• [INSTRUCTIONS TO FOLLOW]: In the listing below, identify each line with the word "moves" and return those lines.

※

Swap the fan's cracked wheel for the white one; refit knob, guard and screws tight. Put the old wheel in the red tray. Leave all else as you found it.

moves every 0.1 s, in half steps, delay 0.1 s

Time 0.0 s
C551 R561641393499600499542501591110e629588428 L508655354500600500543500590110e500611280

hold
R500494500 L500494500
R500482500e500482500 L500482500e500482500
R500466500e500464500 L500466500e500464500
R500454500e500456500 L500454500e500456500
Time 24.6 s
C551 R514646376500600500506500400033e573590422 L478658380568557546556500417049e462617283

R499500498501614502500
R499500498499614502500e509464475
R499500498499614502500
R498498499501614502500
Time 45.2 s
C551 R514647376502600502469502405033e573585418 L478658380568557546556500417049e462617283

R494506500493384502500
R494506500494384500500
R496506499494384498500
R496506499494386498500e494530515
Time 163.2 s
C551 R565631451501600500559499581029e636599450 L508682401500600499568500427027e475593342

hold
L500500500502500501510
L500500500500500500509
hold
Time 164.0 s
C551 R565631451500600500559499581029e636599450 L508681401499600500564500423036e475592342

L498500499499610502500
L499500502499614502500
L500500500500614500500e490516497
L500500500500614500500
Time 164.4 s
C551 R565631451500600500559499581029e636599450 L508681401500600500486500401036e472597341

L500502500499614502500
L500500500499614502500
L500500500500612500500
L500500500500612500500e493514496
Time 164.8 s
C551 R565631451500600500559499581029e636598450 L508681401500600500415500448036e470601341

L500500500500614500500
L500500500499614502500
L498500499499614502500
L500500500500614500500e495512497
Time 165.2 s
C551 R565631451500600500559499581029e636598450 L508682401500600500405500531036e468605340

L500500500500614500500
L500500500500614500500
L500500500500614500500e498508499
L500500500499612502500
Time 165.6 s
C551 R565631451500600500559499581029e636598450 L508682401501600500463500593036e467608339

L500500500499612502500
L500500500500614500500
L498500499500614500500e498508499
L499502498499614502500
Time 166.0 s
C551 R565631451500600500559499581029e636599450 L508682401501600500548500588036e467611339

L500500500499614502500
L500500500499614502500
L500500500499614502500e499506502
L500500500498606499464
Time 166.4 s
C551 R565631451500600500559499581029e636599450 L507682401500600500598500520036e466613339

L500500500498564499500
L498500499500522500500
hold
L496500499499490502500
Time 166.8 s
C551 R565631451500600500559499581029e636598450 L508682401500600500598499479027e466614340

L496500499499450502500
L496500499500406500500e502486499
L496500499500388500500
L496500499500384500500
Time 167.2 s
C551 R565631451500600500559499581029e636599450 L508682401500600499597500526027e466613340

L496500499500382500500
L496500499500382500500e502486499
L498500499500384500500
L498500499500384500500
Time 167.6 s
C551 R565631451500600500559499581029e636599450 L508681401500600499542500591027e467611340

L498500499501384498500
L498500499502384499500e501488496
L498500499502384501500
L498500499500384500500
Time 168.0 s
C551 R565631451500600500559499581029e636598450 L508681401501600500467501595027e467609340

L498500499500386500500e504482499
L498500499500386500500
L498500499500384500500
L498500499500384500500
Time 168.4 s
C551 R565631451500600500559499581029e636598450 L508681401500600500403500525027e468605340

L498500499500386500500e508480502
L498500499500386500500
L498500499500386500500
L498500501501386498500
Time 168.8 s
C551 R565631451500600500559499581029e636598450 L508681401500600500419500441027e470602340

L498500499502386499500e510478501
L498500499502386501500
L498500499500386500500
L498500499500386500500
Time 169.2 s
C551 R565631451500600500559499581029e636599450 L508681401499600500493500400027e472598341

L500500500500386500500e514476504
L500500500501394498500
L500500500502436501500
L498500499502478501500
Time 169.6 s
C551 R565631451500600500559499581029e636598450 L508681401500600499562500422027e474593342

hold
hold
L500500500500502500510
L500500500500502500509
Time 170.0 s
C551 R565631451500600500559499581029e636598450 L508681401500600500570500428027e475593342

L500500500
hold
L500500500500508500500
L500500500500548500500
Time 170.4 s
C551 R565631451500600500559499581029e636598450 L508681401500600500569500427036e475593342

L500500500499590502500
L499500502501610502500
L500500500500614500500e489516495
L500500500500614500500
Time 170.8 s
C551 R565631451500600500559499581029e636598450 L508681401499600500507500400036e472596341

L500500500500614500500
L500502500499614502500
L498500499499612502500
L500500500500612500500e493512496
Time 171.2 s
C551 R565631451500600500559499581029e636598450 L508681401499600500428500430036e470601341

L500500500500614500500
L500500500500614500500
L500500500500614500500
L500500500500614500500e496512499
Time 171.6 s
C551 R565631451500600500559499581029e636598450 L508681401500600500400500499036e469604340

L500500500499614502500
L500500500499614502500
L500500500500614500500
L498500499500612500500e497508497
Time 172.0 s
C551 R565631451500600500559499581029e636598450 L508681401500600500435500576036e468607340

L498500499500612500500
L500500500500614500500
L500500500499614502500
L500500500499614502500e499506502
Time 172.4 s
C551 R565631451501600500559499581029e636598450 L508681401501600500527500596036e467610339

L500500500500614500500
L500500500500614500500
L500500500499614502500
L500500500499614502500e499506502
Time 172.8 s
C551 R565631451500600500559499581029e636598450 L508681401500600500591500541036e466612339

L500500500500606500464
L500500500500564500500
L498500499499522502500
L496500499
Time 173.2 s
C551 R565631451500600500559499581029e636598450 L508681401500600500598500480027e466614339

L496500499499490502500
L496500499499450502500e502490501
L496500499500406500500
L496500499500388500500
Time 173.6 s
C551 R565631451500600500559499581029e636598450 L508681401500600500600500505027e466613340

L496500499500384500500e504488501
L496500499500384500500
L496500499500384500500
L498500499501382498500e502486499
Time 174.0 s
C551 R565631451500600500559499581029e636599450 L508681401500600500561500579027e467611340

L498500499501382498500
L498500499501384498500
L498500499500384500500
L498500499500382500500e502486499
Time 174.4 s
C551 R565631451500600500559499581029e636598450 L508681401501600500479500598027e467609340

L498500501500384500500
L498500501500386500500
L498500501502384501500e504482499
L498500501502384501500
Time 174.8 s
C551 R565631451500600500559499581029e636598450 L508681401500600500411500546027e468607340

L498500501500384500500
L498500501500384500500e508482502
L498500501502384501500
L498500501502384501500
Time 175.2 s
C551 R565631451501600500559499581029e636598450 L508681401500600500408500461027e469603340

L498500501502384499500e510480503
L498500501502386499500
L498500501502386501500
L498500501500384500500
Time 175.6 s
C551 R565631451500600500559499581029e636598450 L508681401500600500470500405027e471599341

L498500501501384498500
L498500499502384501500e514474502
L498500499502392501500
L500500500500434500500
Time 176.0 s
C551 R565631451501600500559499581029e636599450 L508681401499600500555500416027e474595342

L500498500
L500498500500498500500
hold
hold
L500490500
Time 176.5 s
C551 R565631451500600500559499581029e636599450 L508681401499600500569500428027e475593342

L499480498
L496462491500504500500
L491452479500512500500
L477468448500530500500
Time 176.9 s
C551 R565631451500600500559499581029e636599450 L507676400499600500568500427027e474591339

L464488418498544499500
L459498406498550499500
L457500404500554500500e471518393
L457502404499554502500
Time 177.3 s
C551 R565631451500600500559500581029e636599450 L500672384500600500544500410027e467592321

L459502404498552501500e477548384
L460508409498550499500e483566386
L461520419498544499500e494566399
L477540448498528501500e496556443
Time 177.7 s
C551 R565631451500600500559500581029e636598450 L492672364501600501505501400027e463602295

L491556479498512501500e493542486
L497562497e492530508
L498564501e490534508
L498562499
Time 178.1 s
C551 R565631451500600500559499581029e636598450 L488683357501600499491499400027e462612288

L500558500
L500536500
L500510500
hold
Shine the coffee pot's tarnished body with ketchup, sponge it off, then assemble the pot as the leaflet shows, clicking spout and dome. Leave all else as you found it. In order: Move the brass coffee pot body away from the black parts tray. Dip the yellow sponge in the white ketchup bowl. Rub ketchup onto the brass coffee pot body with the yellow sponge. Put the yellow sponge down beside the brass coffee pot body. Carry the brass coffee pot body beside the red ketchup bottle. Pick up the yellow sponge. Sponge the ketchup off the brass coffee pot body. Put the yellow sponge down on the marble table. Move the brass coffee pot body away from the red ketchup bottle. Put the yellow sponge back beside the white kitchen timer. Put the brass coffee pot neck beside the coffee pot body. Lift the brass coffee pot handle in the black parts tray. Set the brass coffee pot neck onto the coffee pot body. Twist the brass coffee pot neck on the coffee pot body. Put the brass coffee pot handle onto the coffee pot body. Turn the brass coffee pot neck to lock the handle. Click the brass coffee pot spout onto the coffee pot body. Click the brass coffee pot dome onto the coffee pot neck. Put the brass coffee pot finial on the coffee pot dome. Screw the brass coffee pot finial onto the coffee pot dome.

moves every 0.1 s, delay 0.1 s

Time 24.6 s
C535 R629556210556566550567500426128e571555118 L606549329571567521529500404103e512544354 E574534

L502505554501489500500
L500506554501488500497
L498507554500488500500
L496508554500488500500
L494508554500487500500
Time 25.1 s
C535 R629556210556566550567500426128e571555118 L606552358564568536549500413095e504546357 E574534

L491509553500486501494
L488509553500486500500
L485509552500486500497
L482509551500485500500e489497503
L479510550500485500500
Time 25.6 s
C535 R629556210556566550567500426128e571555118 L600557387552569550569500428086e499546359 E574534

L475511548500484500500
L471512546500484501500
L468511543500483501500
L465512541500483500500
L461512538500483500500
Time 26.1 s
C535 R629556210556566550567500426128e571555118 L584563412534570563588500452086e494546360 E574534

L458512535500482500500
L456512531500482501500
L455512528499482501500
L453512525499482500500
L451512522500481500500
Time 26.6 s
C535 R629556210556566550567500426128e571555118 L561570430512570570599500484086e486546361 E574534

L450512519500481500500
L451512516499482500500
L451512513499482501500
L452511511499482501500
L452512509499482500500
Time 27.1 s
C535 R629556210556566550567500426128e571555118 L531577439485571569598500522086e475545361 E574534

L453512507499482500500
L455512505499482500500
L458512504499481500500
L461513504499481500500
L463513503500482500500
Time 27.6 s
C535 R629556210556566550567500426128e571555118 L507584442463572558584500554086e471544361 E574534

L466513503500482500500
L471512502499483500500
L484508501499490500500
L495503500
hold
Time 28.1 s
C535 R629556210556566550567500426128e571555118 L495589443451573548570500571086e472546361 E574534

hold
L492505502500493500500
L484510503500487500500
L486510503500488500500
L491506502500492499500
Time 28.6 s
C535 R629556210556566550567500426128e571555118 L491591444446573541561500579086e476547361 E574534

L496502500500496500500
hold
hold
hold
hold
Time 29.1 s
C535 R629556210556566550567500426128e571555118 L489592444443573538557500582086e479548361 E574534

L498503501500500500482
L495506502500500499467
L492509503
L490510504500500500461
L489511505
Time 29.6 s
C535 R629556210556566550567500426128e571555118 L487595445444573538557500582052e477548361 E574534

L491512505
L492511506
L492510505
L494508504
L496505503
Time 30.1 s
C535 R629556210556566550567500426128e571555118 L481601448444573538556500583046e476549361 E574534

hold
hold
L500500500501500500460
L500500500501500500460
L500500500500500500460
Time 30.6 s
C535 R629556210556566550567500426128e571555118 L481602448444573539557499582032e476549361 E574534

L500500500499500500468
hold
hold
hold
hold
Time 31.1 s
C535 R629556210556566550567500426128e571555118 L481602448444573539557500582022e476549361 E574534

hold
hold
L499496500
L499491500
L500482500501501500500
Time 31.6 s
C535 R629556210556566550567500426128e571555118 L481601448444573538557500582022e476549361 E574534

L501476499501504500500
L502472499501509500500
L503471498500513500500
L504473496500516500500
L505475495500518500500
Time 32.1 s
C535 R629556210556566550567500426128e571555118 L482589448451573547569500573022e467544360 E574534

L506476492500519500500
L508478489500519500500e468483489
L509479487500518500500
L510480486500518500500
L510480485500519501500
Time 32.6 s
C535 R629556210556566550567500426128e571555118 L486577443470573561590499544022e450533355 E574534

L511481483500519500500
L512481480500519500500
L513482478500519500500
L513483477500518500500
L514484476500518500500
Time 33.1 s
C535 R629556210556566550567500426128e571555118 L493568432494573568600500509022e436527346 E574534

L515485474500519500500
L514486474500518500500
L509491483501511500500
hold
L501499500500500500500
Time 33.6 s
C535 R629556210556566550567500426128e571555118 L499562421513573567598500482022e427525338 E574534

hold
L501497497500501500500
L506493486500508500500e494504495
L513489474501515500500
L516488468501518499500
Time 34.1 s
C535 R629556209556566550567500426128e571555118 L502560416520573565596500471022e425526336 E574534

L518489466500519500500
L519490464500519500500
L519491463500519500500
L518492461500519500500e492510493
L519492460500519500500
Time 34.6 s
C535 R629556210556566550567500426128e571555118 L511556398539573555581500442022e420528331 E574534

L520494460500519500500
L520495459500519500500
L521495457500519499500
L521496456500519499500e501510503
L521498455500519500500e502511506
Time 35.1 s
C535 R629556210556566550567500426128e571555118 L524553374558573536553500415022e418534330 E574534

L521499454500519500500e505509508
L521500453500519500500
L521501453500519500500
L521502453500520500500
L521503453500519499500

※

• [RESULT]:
moves every 0.1 s, in half steps, delay 0.1 s
moves every 0.1 s, delay 0.1 s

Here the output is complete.